Sağlık

Anne sütü sadece bebeği değil anneyi de koruyor

MANİSA CELAL BAYAR ÜNİVERSİTESİ HAFSA SULTAN HASTANESİ VE MANİSA CELAL BAYAR ÜNİVERSİTESİ SAĞLIK BİLİMLERİ FAKÜLTESİNİN İŞ BİRLİĞİYLE HASTANENİN POLİKLİNİK BÖLÜMÜNDE STANT AÇAN SAĞLIKÇILAR YENİ DOĞUM YAPAN ANNELERİ ANNE SÜTÜ KONUSUNDA BİLGİLENDİRDİ.

Manisa Celal Bayar Yenidoğan Uzmanı Öğretim Üyesi Doç. Dr. Sema Tanrıverdi anne sütünün hem bebek hem de anne için tam anlamıyla bir koruma sağladığını belirterek, "Anne sütünün bebeğin üzerinde sonsuz, sınırsız faydaları var. Anne sütü çok faydalı, yaşayan bir sıvı, besin. Sürekli içeriği değişiyor. Aynı zamanda anne üzerinde de birçok faydaları var" dedi.

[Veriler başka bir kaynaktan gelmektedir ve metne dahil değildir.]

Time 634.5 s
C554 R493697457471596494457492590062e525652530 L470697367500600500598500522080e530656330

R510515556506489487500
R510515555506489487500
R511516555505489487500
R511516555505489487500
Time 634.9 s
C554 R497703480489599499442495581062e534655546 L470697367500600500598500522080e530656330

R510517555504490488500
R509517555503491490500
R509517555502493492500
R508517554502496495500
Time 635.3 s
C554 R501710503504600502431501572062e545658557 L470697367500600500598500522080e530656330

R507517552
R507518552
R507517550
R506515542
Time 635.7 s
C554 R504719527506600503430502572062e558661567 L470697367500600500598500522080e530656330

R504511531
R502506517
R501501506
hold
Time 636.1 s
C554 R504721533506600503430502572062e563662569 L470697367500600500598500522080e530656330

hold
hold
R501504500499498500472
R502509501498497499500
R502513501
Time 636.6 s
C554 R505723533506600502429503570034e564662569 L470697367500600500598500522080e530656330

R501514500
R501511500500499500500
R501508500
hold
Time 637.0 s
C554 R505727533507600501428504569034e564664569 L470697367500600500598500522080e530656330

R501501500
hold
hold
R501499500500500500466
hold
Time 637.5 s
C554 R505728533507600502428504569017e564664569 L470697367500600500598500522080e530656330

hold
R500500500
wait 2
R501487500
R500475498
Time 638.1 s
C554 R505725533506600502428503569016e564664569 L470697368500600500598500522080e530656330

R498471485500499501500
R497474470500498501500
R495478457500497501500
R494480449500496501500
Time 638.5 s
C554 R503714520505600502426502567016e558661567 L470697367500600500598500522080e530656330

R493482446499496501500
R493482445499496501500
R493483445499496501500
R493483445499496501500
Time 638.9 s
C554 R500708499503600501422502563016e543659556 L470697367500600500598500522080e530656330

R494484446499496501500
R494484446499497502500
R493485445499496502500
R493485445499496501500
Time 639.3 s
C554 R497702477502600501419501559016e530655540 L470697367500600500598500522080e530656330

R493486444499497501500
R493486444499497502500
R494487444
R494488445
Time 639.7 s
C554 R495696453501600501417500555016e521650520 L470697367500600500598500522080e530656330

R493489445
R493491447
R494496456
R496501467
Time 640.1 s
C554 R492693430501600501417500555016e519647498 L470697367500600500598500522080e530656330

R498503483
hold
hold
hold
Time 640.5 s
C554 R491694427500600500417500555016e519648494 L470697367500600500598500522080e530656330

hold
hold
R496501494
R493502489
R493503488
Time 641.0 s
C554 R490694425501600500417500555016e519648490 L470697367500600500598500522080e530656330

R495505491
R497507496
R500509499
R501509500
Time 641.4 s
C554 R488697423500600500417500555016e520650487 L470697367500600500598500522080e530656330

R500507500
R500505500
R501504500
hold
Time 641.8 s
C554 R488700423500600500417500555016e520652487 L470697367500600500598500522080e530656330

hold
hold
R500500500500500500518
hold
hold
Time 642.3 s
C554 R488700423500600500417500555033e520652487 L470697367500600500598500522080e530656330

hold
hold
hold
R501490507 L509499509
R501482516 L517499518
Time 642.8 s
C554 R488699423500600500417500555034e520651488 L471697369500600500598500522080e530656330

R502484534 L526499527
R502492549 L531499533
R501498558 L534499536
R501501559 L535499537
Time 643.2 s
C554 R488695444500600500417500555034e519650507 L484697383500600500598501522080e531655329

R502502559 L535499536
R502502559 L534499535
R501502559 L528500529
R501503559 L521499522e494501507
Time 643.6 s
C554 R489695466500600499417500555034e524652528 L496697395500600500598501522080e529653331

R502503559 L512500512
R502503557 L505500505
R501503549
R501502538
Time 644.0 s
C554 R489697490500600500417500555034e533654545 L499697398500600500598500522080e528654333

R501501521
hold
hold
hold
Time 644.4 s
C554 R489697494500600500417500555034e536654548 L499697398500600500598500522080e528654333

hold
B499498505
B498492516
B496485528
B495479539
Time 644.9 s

Manisa Celal Bayar Üniversitesi Hafsa Sultan Hastanesi ve Manisa Celal Bayar Üniversitesi Sağlık Bilimleri Fakültesinin iş birliğiyle hastanenin poliklinik bölümünde stant açan sağlıkçılar yeni doğum yapan anneleri anne sütü konusunda bilgilendirdi. Anne sütünde ilk 6 ayın önemli olduğuna dikkat çeken ekip anne sütünün gelmesi için sürekli sağım yapılması gerektiğinin altını çizdi. Manisa Celal Bayar Üniversitesi Hafsa Sultan Hastanesi Çocuk Sağlığı ve Hastalıkları Anabilim Dalı-Neonatoloji (Yenidoğan) uzmanı Öğretim Üyesi Doç. Dr. Sema Tanrıverdi anne sütü ile ilgili önemli açıklamalarda bulundu.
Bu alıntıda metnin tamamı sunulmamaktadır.